Resources required
- Resource B: Pre-war Nazism
- Resource G: Casualties of bombing
- Resource H: Account of an air-raid
- Resource I: 'The road to Berlin'
- Resource K: The battle for Berlin
- Resource L: Joining the Luftwaffe
- Resource M: The Hitler Youth
Rationale and learning intentions
This enquiry will explore the remarkable persistence and passivity of Berliners in the face of extreme hardship caused by air raids and ground assault on their city. Why did the people of a city once far from committed to Nazism continue to work and fight for the Nazi regime in the face of appalling suffering between 1943 and 1945? Students will be asked to balance the influence of fear of the regime with factors such as national loyalty and the sheer survival instinct and form an hypothesis of their own. A study in causation.
What suffering did Berliners endure between 1943 and 1945?
Pupils should study the photograph and statistics in Resource G. The class should be told that they are a committee working in the office of Dr Goebbels Nazi Gauleiter (District leader for Berlin and Nazi propaganda Minister). These materials have just become available and the class’s task is to decide whether they should be shown to ordinary Berliners or not. Pupils should work in groups considering any positive or negative effects of showing the materials. Each group should write a brief report to Dr Goebbels explaining its recommendations.
Read Resource H aloud to pupils. Explain that Berliners were experiencing raids like this almost every night and day from early 1944 and that 100,000 Berliners were killed in such air raids. Pupils should write a short film script imagining a mother and her three young children’s experiences during a raid. They should start from the moment the siren sounds until the all clear. Scenes might include: Running to the cellar; noises in the dark; near miss; coming out in the daylight to discover.....
Explain that by April 1945 the Russian armies had begun to enter Berlin itself. Air raids now gave way to savage fighting on the ground as German forces and members of the German home-guard, the Volkssturm, refused to surrender the city. Many civilians had not been evacuated and were caught up in the bitter fighting.
Pupils should use Resource I to picture the scene.
Pupils then compile a list of possible emotions experienced by the people sheltering in the flak tower.
AV suggestions: Extracts from the film ‘Memphis Belle’ could be used to help make pupils aware of the nature of the air war over Germany from 1945, such as the allied attempts to destroy German industry and civilian morale by aerial bombing.
Extracts from the German film ‘Downfall’ could be used to demonstrate and reinforce the atmosphere of desperation in Berlin at the very end of the war.
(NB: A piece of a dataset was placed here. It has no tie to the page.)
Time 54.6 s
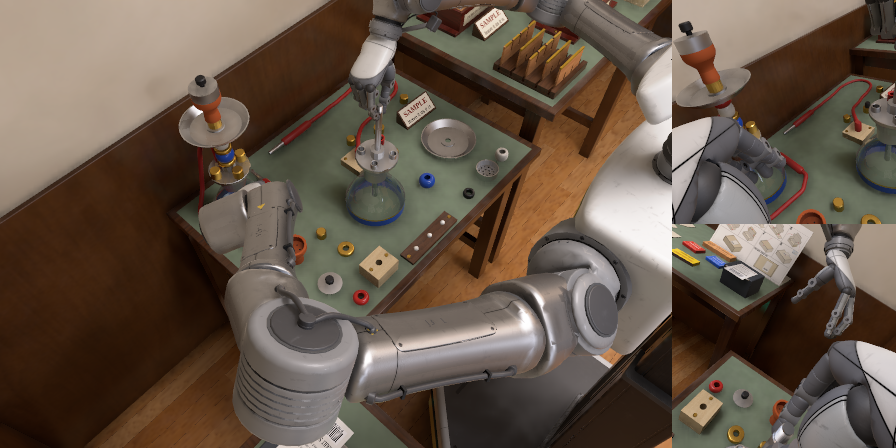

A discussion could follow: Why would Berlin be a target of particular importance for allied bombers?
How effective was the Gestapo terror in preventing opposition to Hitler?
Pupils should read Resource J. What can they find in the source to explain why relatively few Germans decided to follow the example of the siblings Hans and Sophie Scholl† in openly resisting Hitler’s rule?
If the Gestapo were so frightening, what reasons can we suggest to explain the willingness of Hans and Sophie Scholl to resist so openly?
† The Scholls were students in Munich and part of the White Rose group, which adopted a strategy of passive resistance. They wrote and distributed anti-Nazi leaflets at the university, but were arrested by the Gestapo, submitted to a show-trial and executed in February 1943.
Why did Berliners continue to work and fight despite the great suffering they endured during the years 1943-1945?
Pupils should read Resource K and extract from it the possible reasons Von Stemann and his friends suggested to explain why Berliners fought on for Hitler’s regime despite enduring such great suffering.
Pupils should then look at Resource L. Do the parents seem keen for their son to join Hitler’s armed forces? What in the source leads to your conclusion?
Pupils should now consider why Von Stemann didn’t mention enthusiasm for Hitler as a reason for Berliners’ decision to fight on. They should then re-read Frau Haessler’s extract, Resource B and also look at Resource M. Do they think it is likely that enthusiasm for Hitler played any part in Berliners’ continued resistance? They should justify their opinion from any of the sources.